Gov. Martin O'Malley called longtime state schools chief Nancy S. Grasmick "a pawn of the Republican Party" yesterday, and other top Democrats said she should resign, indicating on the opening day of this year's legislative session that they might make good on threats to force her out.
In his first public comments about Grasmick since she was reappointed by the state Board of Education, O'Malley criticized her support for the federal No Child Left Behind Act and said he wants new leadership for Maryland's schools.
The two have been at odds since O'Malley was Baltimore mayor, but the conflict is poised to come to a head in the next three months, as legislative leaders have suggested they might give the governor more direct control over her hiring and firing.
Speaking during a morning taping of WYPR-FM's Marc Steiner Show, O'Malley, a Democrat, said that if Grasmick refused to resign he would support legislation enabling the state school board to replace her with someone who is not a "poster child for No Child Left Behind or a pawn of the Republican Party."
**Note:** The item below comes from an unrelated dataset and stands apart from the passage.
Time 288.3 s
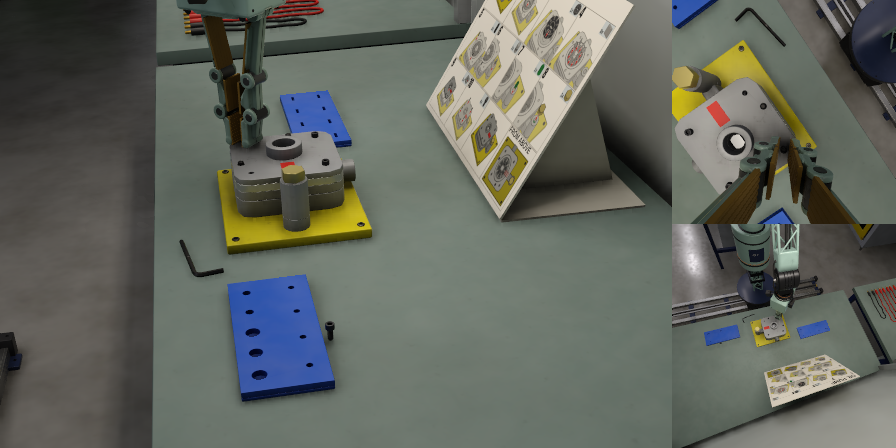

"I'm looking forward to a new superintendent, and I'm looking forward to bringing one [on] in the very near future," O'Malley said.
But Grasmick appears determined not to go without a fight, and she made her case to Republican lawmakers in Annapolis on Tuesday. On the same day, to bolster her position, she held a news briefing in which she highlighted that Education Week's new report ranked Maryland's schools third in the nation.
The well-regarded national education weekly ranked Maryland behind New York and Massachusetts after analyzing each state on dozens of measures.
Grasmick was quick to point out that the top three ranked states have long-serving state superintendents who are appointed by state school boards not by governors.
That comment appeared intended for legislative leaders. Last month, the state school board reappointed Grasmick to a four-year contract, over the objections of O'Malley and other top Democrats. The governor has said he lost trust in Grasmick after her attempt to take over failing schools in Baltimore during an election campaign when he was mayor.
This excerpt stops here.